= John Lamphire =

John Lamphire M.D. (1614–1688) was an English academic, who became a physician after being ejected from his college fellowship. He was later Camden Professor of Ancient History, and principal of Hart Hall, Oxford.

==Life==
He was son of George Lamphire, apothecary, and was born in Winchester. He was admitted scholar of Winchester College in 1627. He matriculated from New College, Oxford in 1634, aged 20; was elected fellow there in 1636; proceeded B. A. in 1638, and M.A. in 1641–2. He is apparently the John Lanfire who was appointed prebendary of Bath and Wells in 1641.

In 1648 he was ejected from his fellowship by the parliamentary visitors, but during the Commonwealth practised physic with some success at Oxford. Anthony à Wood in his 'Autobiography' says he belonged to a set of royalists "who esteemed themselves virtuosi or wits". He was Wood's physician, and tried to cure his deafness.
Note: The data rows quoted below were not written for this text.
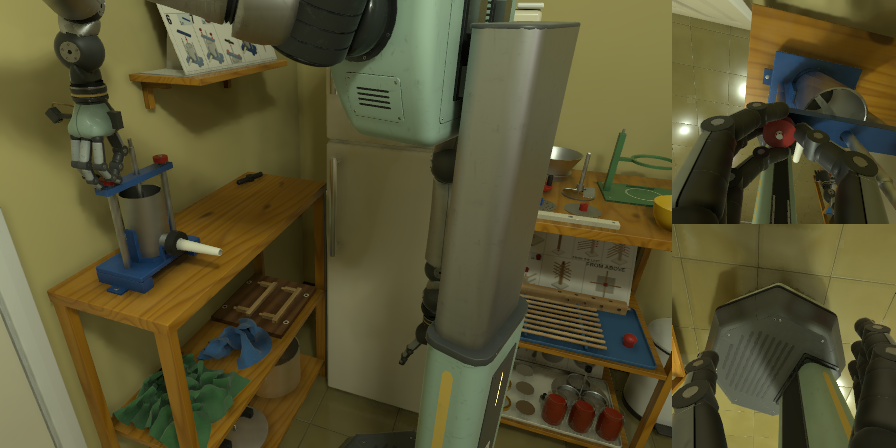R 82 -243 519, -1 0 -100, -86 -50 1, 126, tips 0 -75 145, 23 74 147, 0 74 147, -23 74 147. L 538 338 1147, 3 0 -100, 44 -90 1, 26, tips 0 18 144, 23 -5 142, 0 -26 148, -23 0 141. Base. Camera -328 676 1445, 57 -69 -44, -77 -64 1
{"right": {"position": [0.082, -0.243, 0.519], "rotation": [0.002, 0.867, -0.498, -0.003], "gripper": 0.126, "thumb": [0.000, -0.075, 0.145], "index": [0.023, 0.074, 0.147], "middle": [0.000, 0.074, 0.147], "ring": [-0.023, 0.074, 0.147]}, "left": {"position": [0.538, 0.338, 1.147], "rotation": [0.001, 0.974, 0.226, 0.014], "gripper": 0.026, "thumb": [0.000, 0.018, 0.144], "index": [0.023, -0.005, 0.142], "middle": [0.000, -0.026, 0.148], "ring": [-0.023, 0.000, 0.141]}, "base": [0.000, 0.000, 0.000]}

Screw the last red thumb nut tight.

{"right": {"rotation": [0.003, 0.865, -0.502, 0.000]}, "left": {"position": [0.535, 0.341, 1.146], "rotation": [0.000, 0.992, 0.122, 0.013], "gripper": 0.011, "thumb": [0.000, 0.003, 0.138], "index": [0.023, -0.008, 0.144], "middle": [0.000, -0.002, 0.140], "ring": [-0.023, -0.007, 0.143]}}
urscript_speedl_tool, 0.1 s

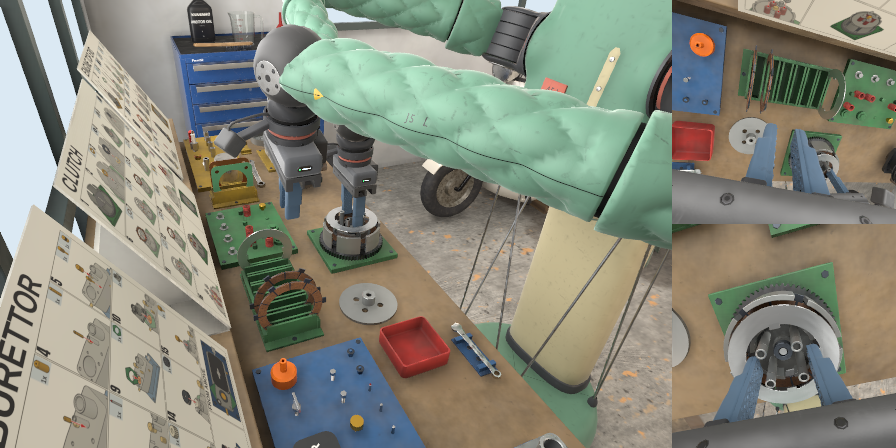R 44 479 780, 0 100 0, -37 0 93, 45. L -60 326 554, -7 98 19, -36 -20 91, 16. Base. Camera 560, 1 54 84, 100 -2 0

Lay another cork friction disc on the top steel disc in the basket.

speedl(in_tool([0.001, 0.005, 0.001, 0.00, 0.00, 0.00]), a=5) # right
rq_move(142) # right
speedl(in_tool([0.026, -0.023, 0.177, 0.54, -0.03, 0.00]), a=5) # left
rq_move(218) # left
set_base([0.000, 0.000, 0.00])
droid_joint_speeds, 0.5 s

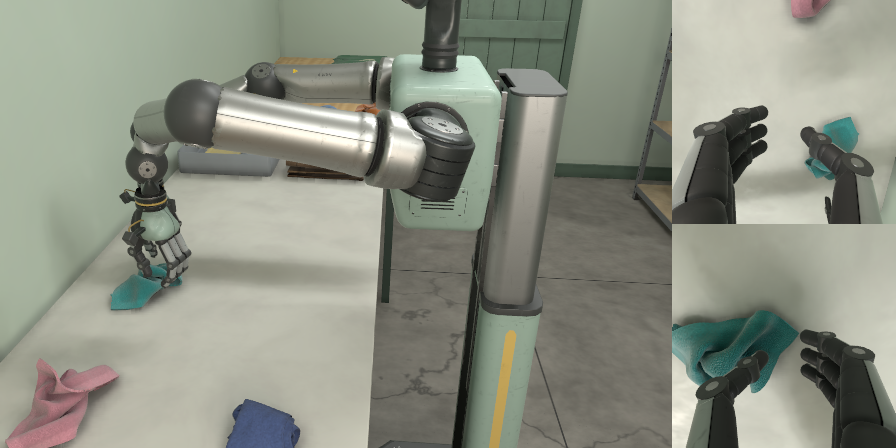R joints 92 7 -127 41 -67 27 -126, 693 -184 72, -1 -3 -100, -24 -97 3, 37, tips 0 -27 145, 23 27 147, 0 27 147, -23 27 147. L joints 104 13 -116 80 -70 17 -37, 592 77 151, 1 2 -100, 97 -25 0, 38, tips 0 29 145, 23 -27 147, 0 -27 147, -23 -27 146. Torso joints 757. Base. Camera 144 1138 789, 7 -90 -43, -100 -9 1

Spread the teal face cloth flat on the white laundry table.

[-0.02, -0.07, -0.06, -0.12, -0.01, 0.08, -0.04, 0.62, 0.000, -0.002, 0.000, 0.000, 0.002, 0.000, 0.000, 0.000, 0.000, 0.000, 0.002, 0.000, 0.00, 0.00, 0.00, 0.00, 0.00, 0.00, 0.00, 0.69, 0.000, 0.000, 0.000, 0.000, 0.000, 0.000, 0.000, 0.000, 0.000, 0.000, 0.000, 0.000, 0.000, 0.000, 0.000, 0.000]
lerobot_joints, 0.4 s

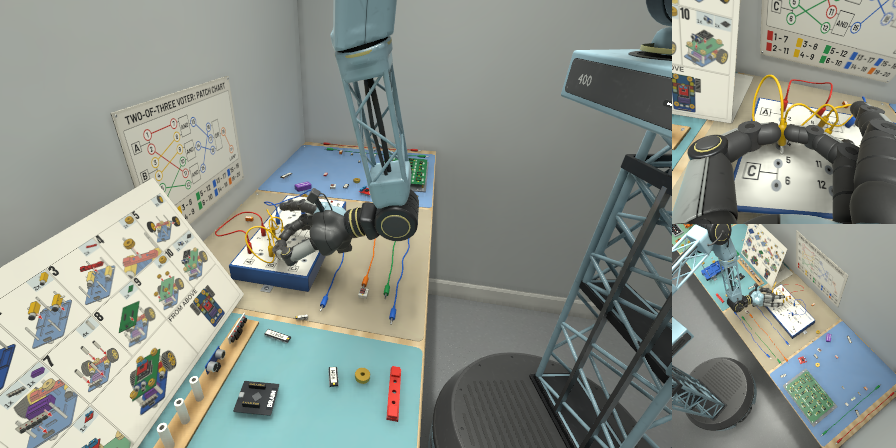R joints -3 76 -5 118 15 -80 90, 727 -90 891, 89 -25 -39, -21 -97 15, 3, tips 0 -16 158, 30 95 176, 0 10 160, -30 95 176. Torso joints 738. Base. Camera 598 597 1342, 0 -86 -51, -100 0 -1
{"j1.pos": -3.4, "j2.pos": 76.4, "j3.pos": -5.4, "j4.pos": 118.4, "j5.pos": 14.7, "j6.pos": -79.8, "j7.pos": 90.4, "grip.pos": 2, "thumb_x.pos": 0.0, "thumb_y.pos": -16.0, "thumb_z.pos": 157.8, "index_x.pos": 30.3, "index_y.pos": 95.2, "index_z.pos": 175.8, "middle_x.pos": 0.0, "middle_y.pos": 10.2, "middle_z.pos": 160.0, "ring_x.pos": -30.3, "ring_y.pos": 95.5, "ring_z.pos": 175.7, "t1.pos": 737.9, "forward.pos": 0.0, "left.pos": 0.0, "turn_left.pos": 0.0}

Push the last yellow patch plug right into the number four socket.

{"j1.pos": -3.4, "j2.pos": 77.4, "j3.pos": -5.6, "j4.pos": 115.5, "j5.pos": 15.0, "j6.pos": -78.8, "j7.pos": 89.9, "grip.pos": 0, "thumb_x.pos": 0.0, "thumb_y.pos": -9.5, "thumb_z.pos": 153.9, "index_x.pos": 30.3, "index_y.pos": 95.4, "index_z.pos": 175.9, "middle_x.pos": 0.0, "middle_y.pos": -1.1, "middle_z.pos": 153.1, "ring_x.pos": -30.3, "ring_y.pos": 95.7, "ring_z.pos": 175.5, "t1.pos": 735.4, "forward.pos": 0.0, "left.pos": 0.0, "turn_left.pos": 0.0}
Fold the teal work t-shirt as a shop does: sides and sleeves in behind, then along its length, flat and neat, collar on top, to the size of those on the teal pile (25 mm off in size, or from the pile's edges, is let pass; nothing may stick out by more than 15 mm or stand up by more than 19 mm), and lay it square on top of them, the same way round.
Lamphire was restored to his fellowship in 1660, and on 16 August was elected Camden professor of history. On 30 October 1660 he was created M.D. On 8 Sept. 1662 he succeeded Christopher Rogers (deprived) as principal of New Inn Hall, and on 30 May 1668 was translated to the headship of Hart Hall. He was also a justice of the peace for the city and county of Oxford, and seems to have taken some part in civic affairs, particularly in the paving of St. Clement's and the draining of the town moat. He died on 30 March 1688. aged 76, and was buried on 2 April in the chapel of Hart Hall (now Hertford College), near the west door. Walker calls him "a good, generous, and fatherly man, of a public spirit, and free from the modish hypocrisy of the age he lived in".

==Works==
Lamphire had a good collection of books and manuscripts, but some of them were burnt in April 1650 by a fire in his house. He owned thirty-eight manuscripts of the works of Thomas Lydiat, which he had bound in twenty-two volumes, and he published one of them, Canones Chronologici (Oxford, 1675), He also published two works by Dr. Hugh Lloyd, the grammarian, in one volume, entitled Phrases Elegantiores et Dictata, Oxford, 1654 (Bodleian). To the second edition (1661) of his friend John Masters's Monarchia Britannica, an oration given in New College Chapel on 6 April 1642 (1st edition 1661), Lamphire added an oration by Henry Savile. He is also said to have published Quaestiones in Logica, Ethica, et Metaphysica (Oxford, 1680) by Robert Pink or Pinck, and he edited Henry Wotton's Plausus et Vota ad Regem de Scotia reducem in Monarchia (Oxford, 1681). He was an executor to Jasper Mayne, and with Robert South put a stone over his grave in Christ Church Cathedral.